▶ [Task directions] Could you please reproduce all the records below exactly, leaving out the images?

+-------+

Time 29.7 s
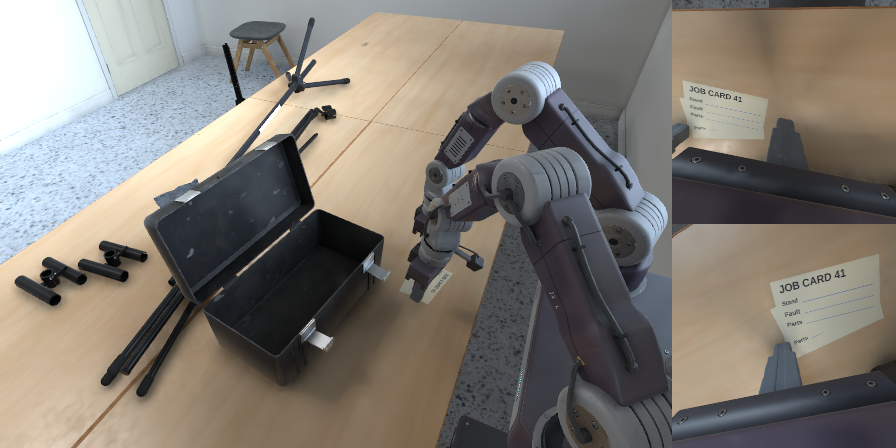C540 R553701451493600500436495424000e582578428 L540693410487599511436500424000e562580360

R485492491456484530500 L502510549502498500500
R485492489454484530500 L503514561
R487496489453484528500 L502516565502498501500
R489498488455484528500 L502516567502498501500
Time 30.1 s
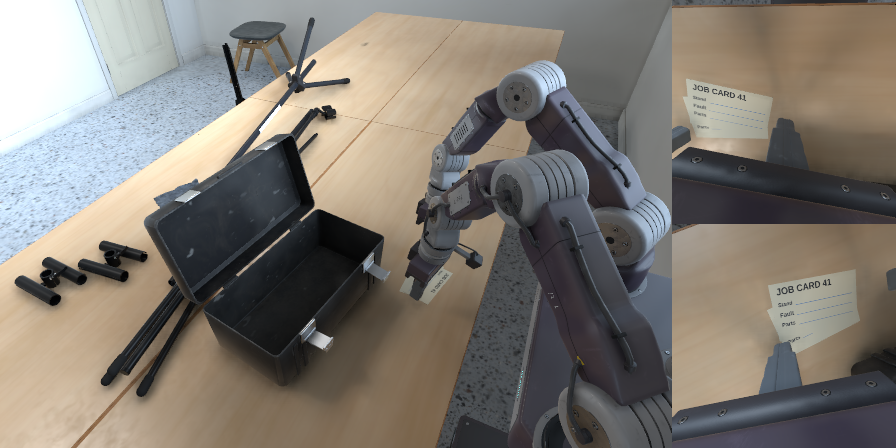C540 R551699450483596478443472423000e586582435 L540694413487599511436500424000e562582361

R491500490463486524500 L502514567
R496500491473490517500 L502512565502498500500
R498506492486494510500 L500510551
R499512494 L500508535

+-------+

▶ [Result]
Time 29.7 s
C540 R553701451493600500436495424000e582578428 L540693410487599511436500424000e562580360

R485492491456484530500 L502510549502498500500
R485492489454484530500 L503514561
R487496489453484528500 L502516565502498501500
R489498488455484528500 L502516567502498501500
Time 30.1 s
C540 R551699450483596478443472423000e586582435 L540694413487599511436500424000e562582361

R491500490463486524500 L502514567
R496500491473490517500 L502512565502498500500
R498506492486494510500 L500510551
R499512494 L500508535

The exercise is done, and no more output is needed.